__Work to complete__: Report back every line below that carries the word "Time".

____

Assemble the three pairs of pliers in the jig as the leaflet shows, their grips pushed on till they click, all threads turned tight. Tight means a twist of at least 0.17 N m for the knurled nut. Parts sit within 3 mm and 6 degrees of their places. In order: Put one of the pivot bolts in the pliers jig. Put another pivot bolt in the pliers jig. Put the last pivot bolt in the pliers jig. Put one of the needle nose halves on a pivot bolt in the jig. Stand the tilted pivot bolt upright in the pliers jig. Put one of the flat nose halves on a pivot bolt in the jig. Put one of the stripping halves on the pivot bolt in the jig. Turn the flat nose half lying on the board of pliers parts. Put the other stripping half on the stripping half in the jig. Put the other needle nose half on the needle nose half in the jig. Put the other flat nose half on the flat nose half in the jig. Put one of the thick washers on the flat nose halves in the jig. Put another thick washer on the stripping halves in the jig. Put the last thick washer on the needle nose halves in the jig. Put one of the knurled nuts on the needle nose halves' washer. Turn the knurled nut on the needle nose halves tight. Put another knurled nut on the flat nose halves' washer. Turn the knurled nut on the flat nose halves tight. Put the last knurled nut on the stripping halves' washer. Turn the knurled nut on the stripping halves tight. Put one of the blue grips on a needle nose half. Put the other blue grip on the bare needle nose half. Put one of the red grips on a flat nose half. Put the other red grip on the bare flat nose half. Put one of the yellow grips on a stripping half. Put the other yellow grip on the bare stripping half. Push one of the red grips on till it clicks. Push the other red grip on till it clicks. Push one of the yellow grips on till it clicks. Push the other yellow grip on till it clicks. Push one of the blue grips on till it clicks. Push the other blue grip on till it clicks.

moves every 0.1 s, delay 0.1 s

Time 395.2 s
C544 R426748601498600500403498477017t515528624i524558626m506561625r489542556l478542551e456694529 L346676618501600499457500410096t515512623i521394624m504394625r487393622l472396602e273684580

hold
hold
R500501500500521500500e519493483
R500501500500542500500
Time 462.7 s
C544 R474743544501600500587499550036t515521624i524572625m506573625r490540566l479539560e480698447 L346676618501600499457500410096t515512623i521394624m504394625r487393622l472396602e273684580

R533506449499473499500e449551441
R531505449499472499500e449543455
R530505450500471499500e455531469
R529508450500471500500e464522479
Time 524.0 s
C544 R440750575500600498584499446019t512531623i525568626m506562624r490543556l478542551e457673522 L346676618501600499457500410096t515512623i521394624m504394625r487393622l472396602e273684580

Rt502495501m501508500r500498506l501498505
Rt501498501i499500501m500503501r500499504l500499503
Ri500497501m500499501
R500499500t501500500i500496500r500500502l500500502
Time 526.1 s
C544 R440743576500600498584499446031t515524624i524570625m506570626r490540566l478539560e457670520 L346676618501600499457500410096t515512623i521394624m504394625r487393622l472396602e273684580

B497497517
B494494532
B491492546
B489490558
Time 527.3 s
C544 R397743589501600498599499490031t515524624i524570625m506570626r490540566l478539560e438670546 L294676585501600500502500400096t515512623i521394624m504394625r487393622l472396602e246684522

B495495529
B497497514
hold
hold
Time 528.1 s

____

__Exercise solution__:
Time 395.2 s
Time 462.7 s
Time 524.0 s
Time 526.1 s
Time 527.3 s
Time 528.1 s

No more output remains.